Respecting Queequeg’s religious obligations, Ishmael decides to leave his friend in peace to complete his Ramadan, reflecting that all mortals are somewhat cracked in the head regarding their faith. However, when Ishmael returns in the evening, he finds the door locked and Queequeg unresponsive to his calls. Peering through the keyhole, he sees the harpoon leaning against the wall but no sign of the man. Panic sets in as Ishmael fears Queequeg has suffered an apoplectic fit or committed suicide, recalling the landlady’s story of a previous boarder’s demise.
He rushes to fetch Mrs.

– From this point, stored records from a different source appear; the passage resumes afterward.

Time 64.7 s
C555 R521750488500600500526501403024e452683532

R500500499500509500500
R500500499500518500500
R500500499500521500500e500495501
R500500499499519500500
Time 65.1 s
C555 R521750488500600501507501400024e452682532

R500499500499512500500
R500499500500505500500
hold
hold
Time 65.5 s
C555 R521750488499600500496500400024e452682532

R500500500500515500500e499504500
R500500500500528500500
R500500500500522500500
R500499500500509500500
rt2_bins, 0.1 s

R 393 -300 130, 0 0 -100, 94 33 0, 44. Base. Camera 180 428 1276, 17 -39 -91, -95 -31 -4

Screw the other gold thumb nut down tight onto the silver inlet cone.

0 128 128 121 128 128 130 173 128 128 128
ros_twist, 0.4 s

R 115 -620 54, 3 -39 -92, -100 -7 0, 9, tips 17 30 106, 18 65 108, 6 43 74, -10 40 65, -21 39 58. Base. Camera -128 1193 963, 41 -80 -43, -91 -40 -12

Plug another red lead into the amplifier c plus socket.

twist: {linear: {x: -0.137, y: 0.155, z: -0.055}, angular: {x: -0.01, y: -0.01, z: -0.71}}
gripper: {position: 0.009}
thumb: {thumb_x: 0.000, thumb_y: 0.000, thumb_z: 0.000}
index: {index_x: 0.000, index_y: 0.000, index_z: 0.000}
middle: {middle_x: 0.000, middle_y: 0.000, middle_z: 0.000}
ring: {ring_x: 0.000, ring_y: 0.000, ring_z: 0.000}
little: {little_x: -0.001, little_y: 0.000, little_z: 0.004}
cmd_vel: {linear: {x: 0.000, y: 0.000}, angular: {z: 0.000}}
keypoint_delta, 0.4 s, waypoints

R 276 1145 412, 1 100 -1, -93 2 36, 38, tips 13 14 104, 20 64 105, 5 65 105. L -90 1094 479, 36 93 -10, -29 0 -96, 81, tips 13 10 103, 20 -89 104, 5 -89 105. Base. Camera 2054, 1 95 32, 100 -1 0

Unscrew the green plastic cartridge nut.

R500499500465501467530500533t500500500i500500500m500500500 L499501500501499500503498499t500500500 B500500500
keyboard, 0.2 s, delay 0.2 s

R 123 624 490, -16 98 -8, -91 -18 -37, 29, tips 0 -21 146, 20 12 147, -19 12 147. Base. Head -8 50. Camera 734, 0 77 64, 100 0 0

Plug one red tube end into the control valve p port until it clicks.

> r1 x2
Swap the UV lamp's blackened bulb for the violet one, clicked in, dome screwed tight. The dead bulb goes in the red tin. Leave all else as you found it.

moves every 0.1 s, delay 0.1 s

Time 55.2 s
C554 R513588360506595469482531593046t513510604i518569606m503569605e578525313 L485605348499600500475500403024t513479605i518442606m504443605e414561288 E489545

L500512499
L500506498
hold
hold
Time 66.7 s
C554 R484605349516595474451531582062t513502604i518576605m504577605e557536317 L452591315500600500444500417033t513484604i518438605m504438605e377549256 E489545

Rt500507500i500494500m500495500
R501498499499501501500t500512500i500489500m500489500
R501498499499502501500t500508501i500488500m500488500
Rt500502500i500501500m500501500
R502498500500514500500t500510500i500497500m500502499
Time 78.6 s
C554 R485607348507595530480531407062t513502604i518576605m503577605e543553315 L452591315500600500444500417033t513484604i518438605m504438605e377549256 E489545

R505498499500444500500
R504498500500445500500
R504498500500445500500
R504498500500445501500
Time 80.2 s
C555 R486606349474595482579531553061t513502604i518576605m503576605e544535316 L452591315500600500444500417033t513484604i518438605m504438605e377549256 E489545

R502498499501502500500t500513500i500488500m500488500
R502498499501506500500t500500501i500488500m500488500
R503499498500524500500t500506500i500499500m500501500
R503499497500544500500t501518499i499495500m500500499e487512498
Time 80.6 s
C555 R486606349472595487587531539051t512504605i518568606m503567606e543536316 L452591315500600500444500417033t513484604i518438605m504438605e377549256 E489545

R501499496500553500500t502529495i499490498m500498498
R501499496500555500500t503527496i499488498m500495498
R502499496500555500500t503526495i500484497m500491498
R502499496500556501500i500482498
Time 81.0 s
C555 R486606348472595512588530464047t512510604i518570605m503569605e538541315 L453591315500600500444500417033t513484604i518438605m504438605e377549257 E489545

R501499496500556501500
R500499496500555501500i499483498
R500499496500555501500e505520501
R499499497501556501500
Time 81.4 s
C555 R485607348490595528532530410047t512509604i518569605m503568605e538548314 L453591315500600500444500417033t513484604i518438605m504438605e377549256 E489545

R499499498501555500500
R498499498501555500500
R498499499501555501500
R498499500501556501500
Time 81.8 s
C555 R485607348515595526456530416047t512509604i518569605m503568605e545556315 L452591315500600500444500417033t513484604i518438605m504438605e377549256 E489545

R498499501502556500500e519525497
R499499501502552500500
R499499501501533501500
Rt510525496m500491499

Hussey, who is more concerned about her property than the passenger. She attempts to intervene with a spare key, but it fails to turn the lock. Ignoring her protests about damaging the door, Ishmael gathers his momentum and bursts it open with a sudden bodily rush. The door flies off its hinges, revealing Queequeg squatting in the center of the room, rigid and statue-like, with Yojo balanced on his head. He is in a trance-like state, utterly unresponsive to Ishmael’s entreaties or the landlady’s astonishment.